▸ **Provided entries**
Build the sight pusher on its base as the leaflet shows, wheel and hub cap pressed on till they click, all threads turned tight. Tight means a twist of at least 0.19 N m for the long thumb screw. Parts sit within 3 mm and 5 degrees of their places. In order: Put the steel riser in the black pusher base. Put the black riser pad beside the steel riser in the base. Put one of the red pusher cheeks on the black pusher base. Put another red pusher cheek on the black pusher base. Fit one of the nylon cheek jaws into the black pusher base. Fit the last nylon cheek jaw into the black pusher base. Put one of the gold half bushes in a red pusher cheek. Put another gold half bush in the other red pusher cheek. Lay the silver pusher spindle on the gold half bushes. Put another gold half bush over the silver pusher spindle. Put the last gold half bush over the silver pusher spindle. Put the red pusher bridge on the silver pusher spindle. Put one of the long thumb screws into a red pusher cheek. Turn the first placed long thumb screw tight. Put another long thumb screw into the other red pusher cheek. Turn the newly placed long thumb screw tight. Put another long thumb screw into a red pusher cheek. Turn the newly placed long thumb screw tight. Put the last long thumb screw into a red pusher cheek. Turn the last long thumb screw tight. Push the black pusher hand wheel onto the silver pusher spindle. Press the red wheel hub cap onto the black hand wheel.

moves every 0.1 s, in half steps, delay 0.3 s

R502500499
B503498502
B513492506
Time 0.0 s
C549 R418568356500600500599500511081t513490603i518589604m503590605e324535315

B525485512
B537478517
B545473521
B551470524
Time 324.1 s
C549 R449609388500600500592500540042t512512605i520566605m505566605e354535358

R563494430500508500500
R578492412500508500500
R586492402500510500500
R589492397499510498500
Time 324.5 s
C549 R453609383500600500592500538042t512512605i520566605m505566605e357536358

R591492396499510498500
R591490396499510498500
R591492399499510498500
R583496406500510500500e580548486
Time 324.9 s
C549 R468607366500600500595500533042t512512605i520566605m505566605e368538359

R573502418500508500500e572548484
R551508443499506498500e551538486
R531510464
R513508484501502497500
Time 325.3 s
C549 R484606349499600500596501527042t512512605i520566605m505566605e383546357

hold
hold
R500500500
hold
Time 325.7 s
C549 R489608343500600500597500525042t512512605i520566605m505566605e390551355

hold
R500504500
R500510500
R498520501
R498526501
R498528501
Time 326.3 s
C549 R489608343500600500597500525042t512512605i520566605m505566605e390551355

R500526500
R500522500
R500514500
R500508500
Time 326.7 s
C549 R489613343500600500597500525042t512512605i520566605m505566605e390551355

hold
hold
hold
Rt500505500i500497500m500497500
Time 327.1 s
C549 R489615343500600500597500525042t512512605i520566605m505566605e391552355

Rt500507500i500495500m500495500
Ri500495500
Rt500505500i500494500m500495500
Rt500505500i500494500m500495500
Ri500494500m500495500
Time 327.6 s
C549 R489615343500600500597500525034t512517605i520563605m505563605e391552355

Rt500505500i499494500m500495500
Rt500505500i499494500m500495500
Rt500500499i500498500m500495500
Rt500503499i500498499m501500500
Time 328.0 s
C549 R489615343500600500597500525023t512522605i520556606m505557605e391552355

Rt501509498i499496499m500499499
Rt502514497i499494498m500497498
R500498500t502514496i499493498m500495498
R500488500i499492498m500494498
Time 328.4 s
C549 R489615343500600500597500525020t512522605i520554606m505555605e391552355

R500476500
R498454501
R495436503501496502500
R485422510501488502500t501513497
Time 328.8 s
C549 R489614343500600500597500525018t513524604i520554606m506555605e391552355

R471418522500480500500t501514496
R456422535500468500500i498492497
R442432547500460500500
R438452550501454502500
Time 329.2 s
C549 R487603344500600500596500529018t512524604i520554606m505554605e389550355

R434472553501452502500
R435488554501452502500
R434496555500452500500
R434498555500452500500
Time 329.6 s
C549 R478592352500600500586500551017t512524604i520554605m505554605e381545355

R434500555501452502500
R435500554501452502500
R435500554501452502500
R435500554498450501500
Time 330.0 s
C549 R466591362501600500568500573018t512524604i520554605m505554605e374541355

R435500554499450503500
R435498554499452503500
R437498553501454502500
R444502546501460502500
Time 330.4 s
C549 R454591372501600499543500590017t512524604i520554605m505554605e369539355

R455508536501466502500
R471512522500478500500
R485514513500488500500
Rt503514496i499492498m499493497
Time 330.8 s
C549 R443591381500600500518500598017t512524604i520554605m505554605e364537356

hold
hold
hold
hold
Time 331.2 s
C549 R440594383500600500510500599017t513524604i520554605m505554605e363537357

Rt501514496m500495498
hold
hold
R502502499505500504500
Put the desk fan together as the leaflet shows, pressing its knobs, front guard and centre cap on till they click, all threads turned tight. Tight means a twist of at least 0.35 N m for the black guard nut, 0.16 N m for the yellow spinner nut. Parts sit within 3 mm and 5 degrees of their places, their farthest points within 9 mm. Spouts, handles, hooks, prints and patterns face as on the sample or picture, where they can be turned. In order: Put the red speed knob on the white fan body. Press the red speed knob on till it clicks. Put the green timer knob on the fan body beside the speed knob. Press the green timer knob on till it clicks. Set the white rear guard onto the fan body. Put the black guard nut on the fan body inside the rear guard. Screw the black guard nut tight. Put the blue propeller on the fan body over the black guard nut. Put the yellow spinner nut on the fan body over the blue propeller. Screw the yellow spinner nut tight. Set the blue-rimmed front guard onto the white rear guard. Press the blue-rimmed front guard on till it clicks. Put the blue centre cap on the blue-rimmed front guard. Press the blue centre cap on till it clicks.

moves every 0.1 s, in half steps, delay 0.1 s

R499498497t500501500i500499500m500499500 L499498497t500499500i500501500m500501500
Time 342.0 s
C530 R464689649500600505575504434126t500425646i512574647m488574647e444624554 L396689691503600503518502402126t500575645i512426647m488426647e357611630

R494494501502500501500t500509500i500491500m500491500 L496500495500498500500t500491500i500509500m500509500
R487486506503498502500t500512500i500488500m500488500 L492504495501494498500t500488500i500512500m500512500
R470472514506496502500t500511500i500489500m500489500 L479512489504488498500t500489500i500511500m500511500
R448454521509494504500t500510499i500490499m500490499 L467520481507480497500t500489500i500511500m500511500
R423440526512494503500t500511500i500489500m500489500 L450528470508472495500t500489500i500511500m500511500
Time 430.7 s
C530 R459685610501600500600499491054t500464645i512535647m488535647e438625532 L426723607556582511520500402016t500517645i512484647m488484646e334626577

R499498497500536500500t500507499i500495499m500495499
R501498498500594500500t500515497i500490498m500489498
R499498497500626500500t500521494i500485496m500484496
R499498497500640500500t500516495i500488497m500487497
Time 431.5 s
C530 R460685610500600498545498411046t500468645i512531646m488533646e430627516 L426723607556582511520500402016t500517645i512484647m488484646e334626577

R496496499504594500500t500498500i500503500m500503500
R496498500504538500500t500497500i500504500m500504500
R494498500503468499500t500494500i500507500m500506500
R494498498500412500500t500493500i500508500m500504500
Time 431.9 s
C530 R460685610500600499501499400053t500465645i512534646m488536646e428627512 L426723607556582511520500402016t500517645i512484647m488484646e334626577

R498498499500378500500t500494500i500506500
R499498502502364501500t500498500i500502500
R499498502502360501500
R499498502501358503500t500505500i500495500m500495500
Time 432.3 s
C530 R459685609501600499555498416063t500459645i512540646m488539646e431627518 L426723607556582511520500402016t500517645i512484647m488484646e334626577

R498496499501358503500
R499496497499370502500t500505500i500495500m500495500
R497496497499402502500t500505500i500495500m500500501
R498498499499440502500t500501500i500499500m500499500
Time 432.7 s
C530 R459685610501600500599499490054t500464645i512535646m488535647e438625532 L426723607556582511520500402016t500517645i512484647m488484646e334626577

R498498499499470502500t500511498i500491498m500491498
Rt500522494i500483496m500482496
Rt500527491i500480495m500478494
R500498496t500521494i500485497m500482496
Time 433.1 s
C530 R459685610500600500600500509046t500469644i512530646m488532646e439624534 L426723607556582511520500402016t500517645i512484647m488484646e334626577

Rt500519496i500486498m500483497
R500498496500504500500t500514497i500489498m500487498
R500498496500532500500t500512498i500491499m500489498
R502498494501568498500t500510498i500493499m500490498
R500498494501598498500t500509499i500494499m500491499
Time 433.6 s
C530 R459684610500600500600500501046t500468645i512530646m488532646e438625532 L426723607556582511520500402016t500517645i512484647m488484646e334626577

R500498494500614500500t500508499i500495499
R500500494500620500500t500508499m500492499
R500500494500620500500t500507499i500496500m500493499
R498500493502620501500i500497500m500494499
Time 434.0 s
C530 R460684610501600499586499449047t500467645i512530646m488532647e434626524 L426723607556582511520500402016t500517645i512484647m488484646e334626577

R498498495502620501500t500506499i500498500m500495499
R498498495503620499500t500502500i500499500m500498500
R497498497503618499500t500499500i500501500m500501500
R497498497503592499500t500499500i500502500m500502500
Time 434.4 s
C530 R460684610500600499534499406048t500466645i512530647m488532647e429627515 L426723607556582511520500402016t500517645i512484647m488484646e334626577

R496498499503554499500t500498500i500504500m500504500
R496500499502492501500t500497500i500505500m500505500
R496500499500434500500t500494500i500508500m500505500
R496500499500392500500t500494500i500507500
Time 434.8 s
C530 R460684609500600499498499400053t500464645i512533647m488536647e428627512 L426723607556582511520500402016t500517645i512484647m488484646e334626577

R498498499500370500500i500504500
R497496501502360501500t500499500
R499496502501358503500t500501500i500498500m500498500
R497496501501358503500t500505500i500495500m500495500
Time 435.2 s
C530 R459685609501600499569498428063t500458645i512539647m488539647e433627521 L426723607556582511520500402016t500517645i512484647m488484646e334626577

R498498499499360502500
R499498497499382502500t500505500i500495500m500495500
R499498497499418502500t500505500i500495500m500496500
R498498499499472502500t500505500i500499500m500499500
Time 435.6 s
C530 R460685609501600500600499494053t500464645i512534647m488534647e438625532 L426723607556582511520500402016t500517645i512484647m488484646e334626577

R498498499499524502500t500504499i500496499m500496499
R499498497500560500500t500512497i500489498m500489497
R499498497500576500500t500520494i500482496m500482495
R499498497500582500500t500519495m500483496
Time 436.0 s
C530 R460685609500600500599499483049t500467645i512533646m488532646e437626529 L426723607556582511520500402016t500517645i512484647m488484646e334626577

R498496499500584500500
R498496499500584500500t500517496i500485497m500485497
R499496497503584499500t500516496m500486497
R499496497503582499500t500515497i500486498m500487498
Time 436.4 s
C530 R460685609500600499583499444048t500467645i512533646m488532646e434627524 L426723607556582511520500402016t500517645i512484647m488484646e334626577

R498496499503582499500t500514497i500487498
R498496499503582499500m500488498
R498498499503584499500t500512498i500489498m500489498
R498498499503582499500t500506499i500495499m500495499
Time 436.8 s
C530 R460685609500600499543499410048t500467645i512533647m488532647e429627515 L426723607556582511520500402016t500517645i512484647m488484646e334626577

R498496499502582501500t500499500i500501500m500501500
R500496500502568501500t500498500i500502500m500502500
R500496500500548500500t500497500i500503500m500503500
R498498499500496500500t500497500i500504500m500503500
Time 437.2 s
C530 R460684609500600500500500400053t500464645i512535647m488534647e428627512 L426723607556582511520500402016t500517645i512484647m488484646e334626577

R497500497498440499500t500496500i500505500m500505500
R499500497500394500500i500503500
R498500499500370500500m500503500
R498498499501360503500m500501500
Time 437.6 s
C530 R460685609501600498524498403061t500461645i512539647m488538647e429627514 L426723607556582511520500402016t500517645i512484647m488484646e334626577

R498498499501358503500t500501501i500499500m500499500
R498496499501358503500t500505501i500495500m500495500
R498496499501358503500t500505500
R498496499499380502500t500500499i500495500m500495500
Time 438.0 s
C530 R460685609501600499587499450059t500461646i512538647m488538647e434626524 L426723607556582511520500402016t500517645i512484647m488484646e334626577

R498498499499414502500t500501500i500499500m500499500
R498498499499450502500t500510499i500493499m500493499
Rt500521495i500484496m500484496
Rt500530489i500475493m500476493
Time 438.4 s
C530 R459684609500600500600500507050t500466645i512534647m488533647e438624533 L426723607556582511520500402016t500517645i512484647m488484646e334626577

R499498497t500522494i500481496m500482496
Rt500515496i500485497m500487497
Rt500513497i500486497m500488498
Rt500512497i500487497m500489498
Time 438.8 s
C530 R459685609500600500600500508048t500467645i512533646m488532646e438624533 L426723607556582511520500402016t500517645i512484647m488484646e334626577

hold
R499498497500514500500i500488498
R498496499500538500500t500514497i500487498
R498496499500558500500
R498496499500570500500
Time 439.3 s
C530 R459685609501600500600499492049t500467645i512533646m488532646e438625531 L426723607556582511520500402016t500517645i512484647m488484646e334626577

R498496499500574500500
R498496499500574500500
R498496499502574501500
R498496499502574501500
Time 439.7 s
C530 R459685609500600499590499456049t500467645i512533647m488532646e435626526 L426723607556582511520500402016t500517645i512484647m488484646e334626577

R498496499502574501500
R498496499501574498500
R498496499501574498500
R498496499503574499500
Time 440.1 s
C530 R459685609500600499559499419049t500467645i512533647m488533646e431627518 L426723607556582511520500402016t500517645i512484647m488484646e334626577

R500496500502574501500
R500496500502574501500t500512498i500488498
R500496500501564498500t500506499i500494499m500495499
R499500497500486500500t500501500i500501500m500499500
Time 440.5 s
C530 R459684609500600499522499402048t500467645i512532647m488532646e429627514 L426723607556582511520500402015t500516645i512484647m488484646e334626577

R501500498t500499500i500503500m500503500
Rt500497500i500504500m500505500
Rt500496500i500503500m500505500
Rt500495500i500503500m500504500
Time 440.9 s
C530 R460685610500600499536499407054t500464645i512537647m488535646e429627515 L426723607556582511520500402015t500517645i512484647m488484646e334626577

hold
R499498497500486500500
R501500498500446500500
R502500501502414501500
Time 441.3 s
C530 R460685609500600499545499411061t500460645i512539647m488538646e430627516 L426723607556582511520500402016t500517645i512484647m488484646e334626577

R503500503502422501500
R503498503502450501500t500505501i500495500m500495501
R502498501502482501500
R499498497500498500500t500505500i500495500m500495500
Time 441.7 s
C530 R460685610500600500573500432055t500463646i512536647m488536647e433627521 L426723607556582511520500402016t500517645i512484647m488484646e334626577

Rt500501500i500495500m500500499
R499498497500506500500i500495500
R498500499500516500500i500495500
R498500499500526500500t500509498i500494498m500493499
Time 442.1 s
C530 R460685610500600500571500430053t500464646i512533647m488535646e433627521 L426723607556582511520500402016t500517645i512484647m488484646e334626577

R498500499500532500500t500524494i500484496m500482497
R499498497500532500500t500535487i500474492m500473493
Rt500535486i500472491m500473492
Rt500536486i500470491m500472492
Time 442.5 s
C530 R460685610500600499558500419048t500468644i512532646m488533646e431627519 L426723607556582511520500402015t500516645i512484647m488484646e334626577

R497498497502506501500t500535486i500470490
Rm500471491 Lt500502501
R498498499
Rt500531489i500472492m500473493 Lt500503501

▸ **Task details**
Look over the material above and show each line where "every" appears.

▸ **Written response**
moves every 0.1 s, in half steps, delay 0.3 s
moves every 0.1 s, in half steps, delay 0.1 s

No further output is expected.